> GM spends about $40 million a year on Facebook marketing, according to the Wall Street Journal, about $10 million of which is for paid advertisements. It will continue to post relevant content about the company and its brands on GM’s Facebook pages.
The best marketing on Facebook doesn't make Facebook any money.
Direct follow up with people is expensive. From the WSJ:
> GM spends about $40 million on its Facebook presence. About $10 million of that is paid to Facebook for advertising, the rest covers content created for the site, agencies that manage the content and daily maintenance of GM's pages, people familiar with the figures said.
Their page has (roughly) 300k followers. That's $100 per reachable user per year, which is insane.
If they were using that additional $10mm to get the 300k followers to begin with, that's an even worse indictment of FB advertising for traditional brands.

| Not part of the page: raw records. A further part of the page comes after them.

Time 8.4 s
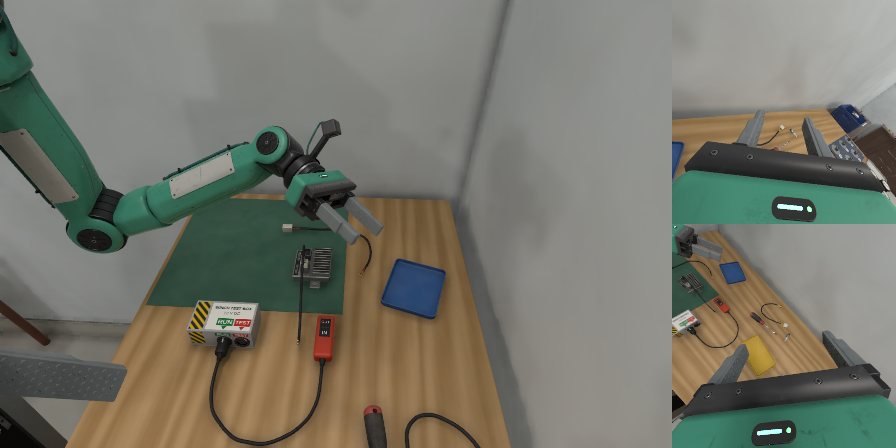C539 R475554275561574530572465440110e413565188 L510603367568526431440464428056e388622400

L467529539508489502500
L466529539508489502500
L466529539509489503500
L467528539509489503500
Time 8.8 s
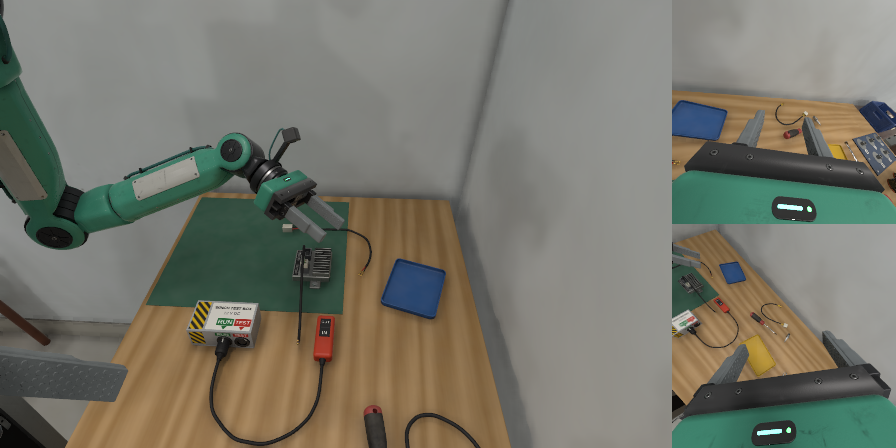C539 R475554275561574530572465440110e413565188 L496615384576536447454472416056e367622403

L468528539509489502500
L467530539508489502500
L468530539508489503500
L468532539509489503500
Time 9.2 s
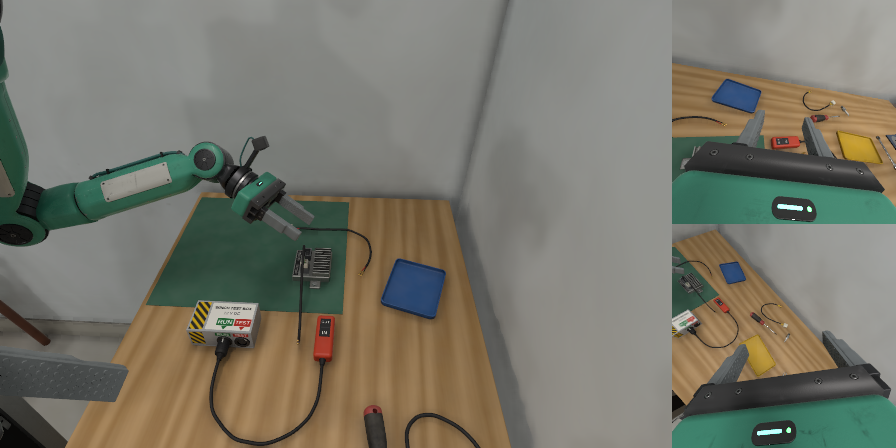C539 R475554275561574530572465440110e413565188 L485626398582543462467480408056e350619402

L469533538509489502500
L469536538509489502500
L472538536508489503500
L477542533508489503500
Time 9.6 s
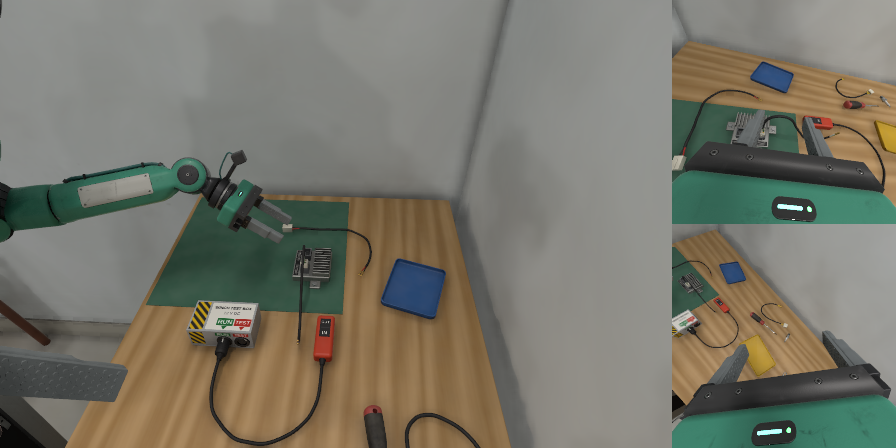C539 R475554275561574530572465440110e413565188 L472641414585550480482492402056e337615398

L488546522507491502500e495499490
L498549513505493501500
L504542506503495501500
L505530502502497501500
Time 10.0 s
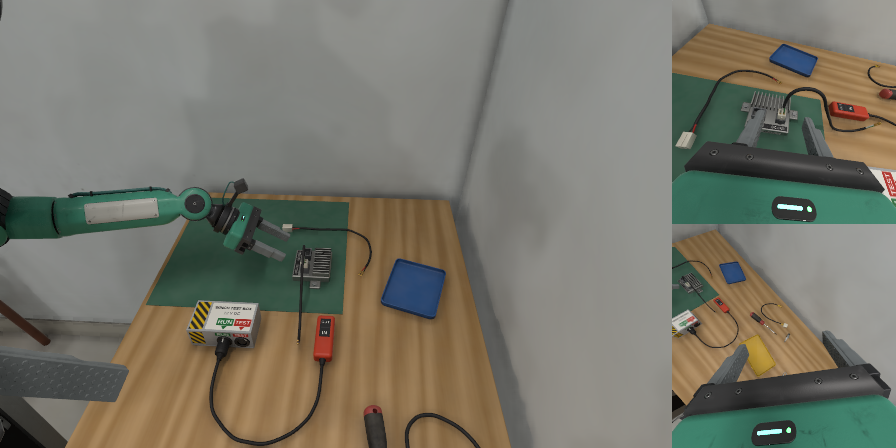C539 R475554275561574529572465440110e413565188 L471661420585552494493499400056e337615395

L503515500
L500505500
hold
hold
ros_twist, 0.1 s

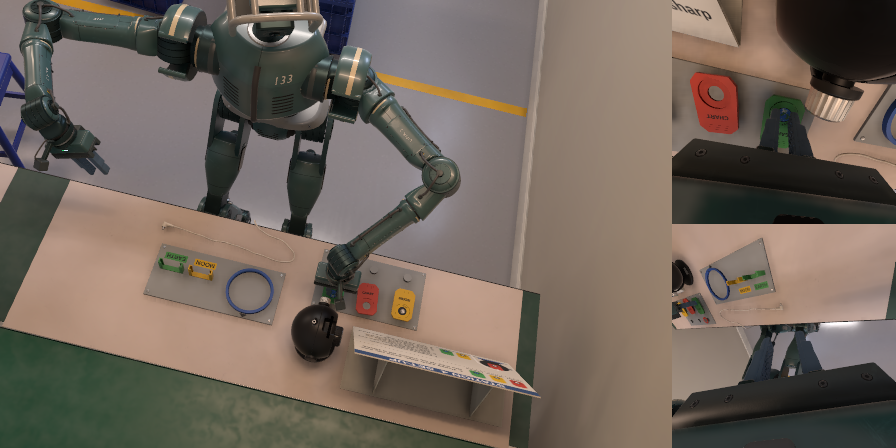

Remember that they don't have just one brand on Facebook. For example, they have 1.3 million followers on their Chevrolet page. They have 1.1 million for Cadillac. 400k for Buick. 660k for GMC. 525k for OnStar. 350k for their "TeamChevy" Chevrolet racing page. Now, there's sure to be some overlap there; but that's still easily 2 or 3 million followers.
That's a factor of 10 more than you were estimating; and that's just based on a quick poll of brands that I took a look at.
One FT employee easily costs more than $100,000 when you include benefits, expenses and so on.
Also GM sells a few dozens models of cars, I could easily see the salaries for the staff who do daily updates for all these models and the advertising agencies who manage it costing 30 million or more.
Also GM has annual revenue of almost 160 BILLION, 30 million is a drop in the bucket in their marketing budget.
Advertising agency doesn't sell you a great campaign, idea or pretty pictures.
they sell you media. with a HUGE markup.
10mil media can cost way more than 30mil if bought from an agency creating the 'creatives' (in the case of car ads, a picture of the car, or a movie of it cruising on a road where the art director likes to take vacations)
I'm curious what your thoughts are from there? Who does the purchasing?
Don't tell me it's all going RTB or something like that; premium advertising is still how the publishers are going to make money and you really can't automate that.
You are going to need high touch sales presence, bespoke custom executions, etc.